Trivia and Speculation:
With Missy’s appearance in this episode, both stories Rona Munro has penned for the show have featured the Master; with Anthony Ainley’s incarnation of the Time Lord appearing as the main antagonist of her earlier story Survival.
It perhaps fitting that an episode set in Scotland would be Scottish actor Peter Capaldi’s final “average” episode of the show. Previous episodes set in Scotland include 2006’s Tooth and Claw (which according to rumours was only set in the country to allow David Tennant to use his native Scottish accent), 2015’s Under the Lake/Before the Flood, 1967’s The Highlanders and 1975’s Terror of the Zygons. Peter Capaldi is the third Scottish actor to portray the Doctor; Sylvester McCoy and David Tennant both hail from Scotland. The Doctor has had various companions from Scotland including the Second Doctor’s companion Jamie McCrimmon and the Eleventh Doctor’s companion Amy Pond, played by Scottish actress Karen Gillian. Neve McIntosh, the actress behind Silurian detective Madame Vastra, also comes from Scotland.

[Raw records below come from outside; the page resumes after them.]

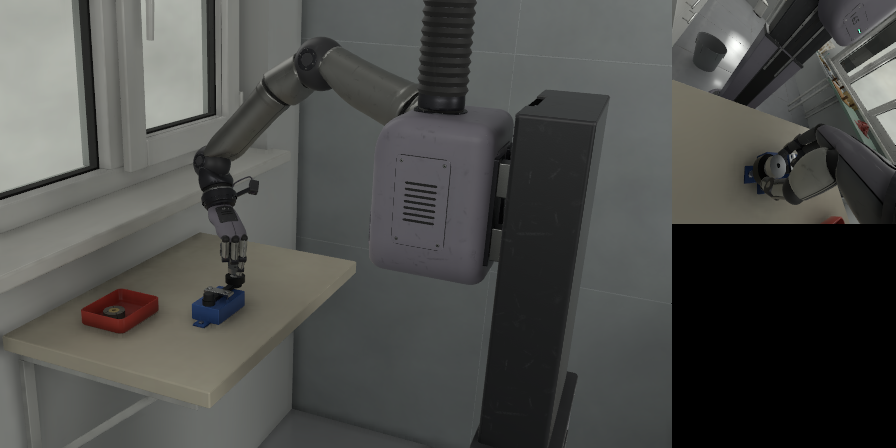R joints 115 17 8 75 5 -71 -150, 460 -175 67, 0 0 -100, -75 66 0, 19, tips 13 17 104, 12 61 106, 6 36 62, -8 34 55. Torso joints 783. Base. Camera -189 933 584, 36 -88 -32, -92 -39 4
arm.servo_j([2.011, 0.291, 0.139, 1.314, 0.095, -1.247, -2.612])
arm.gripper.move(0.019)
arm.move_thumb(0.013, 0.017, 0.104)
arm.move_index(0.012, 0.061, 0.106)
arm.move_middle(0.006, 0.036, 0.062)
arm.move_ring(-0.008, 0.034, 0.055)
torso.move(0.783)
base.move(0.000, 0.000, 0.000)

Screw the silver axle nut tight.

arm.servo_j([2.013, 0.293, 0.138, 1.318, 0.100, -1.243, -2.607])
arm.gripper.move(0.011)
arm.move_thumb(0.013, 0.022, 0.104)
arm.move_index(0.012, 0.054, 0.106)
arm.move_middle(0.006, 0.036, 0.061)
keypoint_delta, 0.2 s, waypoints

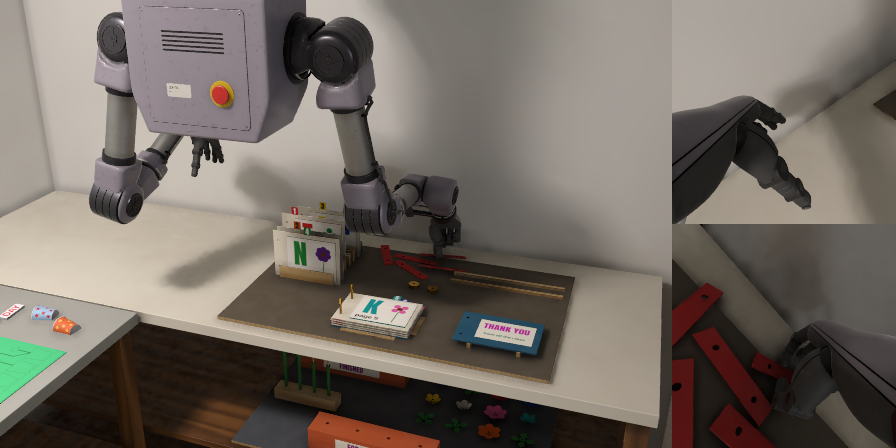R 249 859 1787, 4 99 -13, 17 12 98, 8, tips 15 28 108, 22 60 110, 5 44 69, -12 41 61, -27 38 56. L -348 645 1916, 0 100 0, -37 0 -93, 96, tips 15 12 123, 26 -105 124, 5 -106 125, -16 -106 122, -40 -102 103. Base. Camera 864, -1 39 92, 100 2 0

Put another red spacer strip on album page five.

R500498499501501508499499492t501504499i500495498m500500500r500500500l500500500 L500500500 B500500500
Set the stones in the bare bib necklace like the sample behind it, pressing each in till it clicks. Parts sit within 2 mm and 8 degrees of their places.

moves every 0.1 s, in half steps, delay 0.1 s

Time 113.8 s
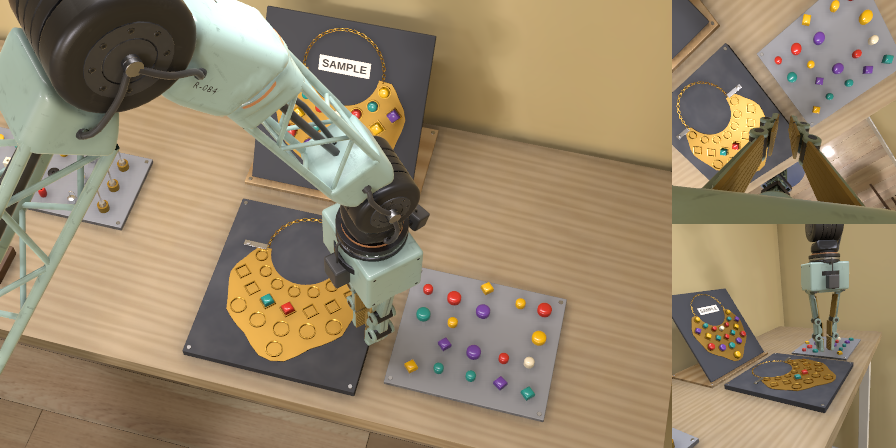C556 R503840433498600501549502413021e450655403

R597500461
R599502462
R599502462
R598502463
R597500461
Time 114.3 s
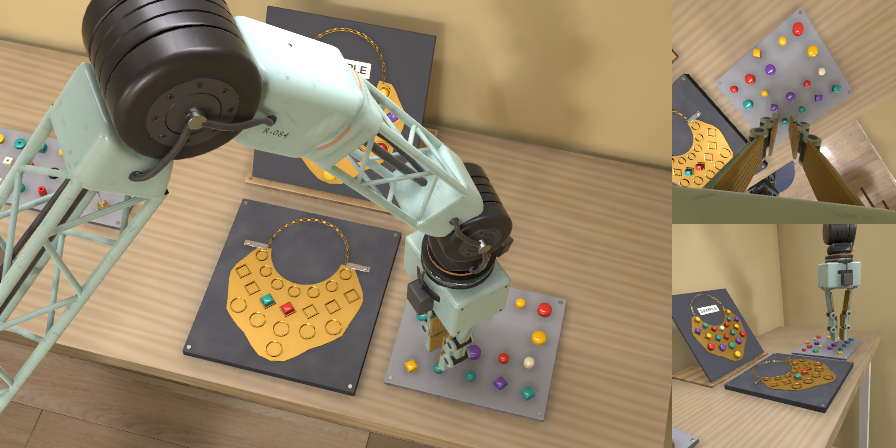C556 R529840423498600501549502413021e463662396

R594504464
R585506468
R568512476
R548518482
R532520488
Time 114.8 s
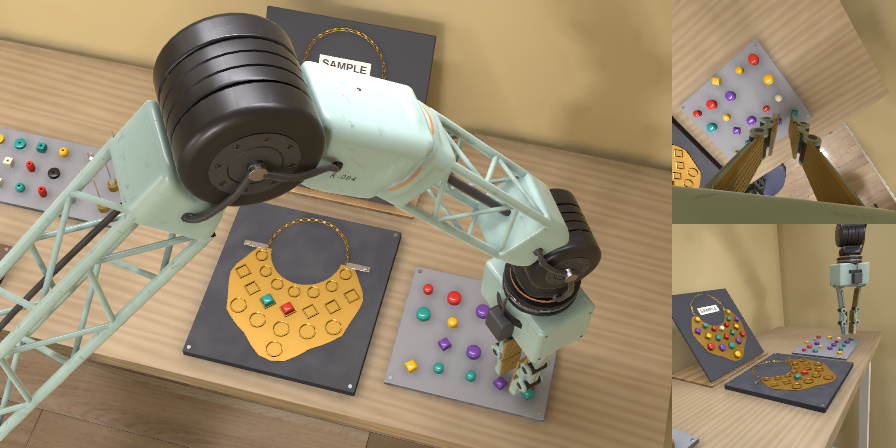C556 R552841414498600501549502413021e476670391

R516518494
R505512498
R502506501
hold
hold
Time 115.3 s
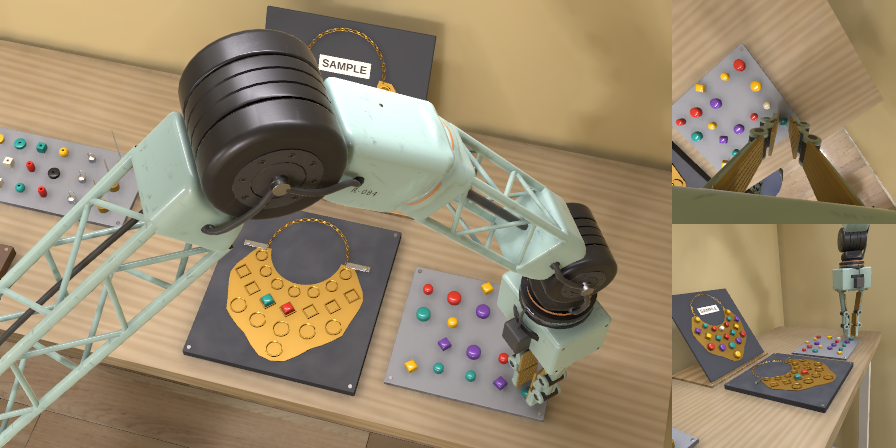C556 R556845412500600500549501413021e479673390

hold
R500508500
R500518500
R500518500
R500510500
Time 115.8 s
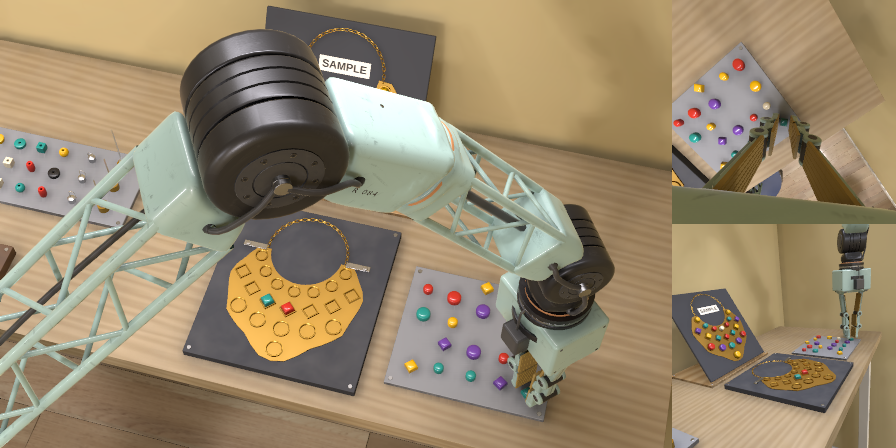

The episode marks another appearance by Romans. Romans have been seen in many episodes across the show’s history; more recently in 2008’s The Fires of Pompeii and 2010’s The Pandorica Opens. In a pure coincidence, The Eaters of Light aired on the birthday of actor Arthur Darvill, who played companion Rory Williams from 2010 to 2012. Rory was memorably erased from time in his debut series and would later reappear as a Roman Centurion in The Pandorica Opens. Rory would don his Roman armour in two later episodes; A Christmas Carol and A Good Man Goes to War and it is considered his iconic outfit. It is a fun coincidence then that the episode featuring an appearance by Romans would air on Darvill’s birthday. An even more interesting coincidence that the episode would see a Roman soldier form a close bond with a Scottish redhead, since Darvill’s on-screen wife in Doctor Who was none other than Scottish redhead Amy Pond. It gets even more interesting still as Rory and Lucius have both spent thousands of years guarding a prison of sorts; Rory guarding the Pandorica and Lucius guarding the gateway to the Eater’s dimension.
Rona Munro’s first Doctor Who episode, Survival, originally aired in 1989. Rona Munro’s return to Doctor Who in 2017 is the longest gap between episodes of the show penned by the same writer with a remarkable 28 years!
The ending scene of this episode implies Missy’s Heel-Face turn is genuine, but the Doctor isn’t too sure. Could we be in for the Doctor not trusting Missy and this sending her back down the path of darkness?